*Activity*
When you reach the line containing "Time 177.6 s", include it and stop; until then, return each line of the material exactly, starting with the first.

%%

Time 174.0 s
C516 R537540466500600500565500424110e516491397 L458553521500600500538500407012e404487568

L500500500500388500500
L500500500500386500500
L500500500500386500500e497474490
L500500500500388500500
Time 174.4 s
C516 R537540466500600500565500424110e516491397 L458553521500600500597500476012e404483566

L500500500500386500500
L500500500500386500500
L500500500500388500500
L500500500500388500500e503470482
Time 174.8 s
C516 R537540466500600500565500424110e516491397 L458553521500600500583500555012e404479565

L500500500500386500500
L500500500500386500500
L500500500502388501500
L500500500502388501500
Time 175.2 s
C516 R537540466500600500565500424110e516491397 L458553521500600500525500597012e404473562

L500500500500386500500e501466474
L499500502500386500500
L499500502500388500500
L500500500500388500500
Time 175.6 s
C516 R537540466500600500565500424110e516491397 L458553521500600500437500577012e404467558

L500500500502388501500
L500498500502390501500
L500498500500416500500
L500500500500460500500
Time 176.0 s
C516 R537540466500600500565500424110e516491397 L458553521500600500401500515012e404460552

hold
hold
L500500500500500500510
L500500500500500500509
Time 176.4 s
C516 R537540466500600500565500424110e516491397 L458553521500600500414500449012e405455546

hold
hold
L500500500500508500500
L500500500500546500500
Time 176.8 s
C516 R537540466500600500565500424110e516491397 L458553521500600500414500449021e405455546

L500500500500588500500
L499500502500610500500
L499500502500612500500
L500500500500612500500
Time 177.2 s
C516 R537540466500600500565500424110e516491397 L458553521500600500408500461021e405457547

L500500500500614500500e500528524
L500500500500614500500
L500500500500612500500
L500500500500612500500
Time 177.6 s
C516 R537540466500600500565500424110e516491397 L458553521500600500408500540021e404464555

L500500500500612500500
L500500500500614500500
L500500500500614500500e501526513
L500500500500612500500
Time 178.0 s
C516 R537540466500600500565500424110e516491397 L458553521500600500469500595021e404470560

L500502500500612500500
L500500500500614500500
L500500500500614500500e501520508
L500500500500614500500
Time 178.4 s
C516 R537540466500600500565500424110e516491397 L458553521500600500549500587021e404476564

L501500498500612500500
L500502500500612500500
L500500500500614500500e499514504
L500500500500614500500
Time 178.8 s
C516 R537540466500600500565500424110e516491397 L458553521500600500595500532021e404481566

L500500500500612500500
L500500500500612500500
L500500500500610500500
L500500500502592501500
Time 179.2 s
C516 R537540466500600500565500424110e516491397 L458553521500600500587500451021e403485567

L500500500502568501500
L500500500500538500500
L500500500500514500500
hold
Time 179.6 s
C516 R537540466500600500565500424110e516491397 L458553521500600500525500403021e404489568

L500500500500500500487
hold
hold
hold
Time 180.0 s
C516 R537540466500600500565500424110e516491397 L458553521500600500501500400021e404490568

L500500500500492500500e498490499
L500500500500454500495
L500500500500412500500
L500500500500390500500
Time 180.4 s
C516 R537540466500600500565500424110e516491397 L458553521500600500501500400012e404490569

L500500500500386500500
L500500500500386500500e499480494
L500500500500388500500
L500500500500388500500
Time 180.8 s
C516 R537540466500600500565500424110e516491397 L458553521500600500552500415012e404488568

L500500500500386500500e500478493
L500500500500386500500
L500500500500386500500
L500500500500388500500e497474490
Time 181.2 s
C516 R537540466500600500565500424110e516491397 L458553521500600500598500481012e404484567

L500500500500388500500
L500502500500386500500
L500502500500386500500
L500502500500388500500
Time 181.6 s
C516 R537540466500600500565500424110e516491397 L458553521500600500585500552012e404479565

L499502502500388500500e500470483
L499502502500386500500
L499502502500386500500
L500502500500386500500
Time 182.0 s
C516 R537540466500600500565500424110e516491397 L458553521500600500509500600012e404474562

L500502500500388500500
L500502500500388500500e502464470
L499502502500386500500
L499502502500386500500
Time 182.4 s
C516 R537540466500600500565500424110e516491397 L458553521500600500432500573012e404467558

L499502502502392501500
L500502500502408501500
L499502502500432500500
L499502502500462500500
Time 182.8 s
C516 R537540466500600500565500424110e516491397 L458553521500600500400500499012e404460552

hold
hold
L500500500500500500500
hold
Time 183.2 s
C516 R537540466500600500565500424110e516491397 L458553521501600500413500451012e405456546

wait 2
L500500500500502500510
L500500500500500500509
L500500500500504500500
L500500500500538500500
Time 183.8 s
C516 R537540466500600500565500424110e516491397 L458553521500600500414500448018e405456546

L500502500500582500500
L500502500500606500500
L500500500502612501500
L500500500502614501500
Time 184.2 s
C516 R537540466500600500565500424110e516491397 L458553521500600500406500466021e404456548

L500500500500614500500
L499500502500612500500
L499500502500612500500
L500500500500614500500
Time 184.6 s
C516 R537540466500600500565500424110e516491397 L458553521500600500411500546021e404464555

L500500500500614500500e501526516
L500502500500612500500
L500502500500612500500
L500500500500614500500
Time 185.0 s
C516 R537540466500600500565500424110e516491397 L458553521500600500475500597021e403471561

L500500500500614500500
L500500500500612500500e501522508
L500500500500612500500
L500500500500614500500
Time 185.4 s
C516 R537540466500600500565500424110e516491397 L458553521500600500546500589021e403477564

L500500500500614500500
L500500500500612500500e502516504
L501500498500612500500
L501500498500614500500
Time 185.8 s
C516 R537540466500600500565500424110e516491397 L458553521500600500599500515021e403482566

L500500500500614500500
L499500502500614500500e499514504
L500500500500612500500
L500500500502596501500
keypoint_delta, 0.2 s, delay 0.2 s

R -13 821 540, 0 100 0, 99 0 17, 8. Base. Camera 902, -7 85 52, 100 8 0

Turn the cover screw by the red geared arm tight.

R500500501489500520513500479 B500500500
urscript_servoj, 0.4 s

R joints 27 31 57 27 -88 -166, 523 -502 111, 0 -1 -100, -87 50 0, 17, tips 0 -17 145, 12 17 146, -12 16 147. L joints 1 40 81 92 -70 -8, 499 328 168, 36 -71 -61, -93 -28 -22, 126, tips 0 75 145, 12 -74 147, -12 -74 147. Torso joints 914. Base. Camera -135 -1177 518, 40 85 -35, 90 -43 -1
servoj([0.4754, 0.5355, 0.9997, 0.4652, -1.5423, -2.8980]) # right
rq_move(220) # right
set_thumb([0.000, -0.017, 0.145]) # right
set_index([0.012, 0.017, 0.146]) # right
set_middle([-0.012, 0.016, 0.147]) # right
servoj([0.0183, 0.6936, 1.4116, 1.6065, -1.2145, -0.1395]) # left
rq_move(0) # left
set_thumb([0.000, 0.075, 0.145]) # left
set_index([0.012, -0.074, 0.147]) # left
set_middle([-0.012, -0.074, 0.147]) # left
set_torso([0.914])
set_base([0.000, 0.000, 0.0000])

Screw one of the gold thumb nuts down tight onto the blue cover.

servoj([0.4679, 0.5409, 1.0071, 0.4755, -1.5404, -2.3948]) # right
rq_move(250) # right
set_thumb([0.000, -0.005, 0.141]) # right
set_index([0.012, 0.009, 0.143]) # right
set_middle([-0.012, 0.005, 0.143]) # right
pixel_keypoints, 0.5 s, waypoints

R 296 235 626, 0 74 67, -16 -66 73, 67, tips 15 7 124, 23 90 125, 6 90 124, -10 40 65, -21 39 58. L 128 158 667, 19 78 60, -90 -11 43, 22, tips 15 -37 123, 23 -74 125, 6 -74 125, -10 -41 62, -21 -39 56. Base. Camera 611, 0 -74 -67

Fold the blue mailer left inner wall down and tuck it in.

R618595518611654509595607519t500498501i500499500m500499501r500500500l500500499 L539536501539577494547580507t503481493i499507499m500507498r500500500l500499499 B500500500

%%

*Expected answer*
Time 174.0 s
C516 R537540466500600500565500424110e516491397 L458553521500600500538500407012e404487568

L500500500500388500500
L500500500500386500500
L500500500500386500500e497474490
L500500500500388500500
Time 174.4 s
C516 R537540466500600500565500424110e516491397 L458553521500600500597500476012e404483566

L500500500500386500500
L500500500500386500500
L500500500500388500500
L500500500500388500500e503470482
Time 174.8 s
C516 R537540466500600500565500424110e516491397 L458553521500600500583500555012e404479565

L500500500500386500500
L500500500500386500500
L500500500502388501500
L500500500502388501500
Time 175.2 s
C516 R537540466500600500565500424110e516491397 L458553521500600500525500597012e404473562

L500500500500386500500e501466474
L499500502500386500500
L499500502500388500500
L500500500500388500500
Time 175.6 s
C516 R537540466500600500565500424110e516491397 L458553521500600500437500577012e404467558

L500500500502388501500
L500498500502390501500
L500498500500416500500
L500500500500460500500
Time 176.0 s
C516 R537540466500600500565500424110e516491397 L458553521500600500401500515012e404460552

hold
hold
L500500500500500500510
L500500500500500500509
Time 176.4 s
C516 R537540466500600500565500424110e516491397 L458553521500600500414500449012e405455546

hold
hold
L500500500500508500500
L500500500500546500500
Time 176.8 s
C516 R537540466500600500565500424110e516491397 L458553521500600500414500449021e405455546

L500500500500588500500
L499500502500610500500
L499500502500612500500
L500500500500612500500
Time 177.2 s
C516 R537540466500600500565500424110e516491397 L458553521500600500408500461021e405457547

L500500500500614500500e500528524
L500500500500614500500
L500500500500612500500
L500500500500612500500
Time 177.6 s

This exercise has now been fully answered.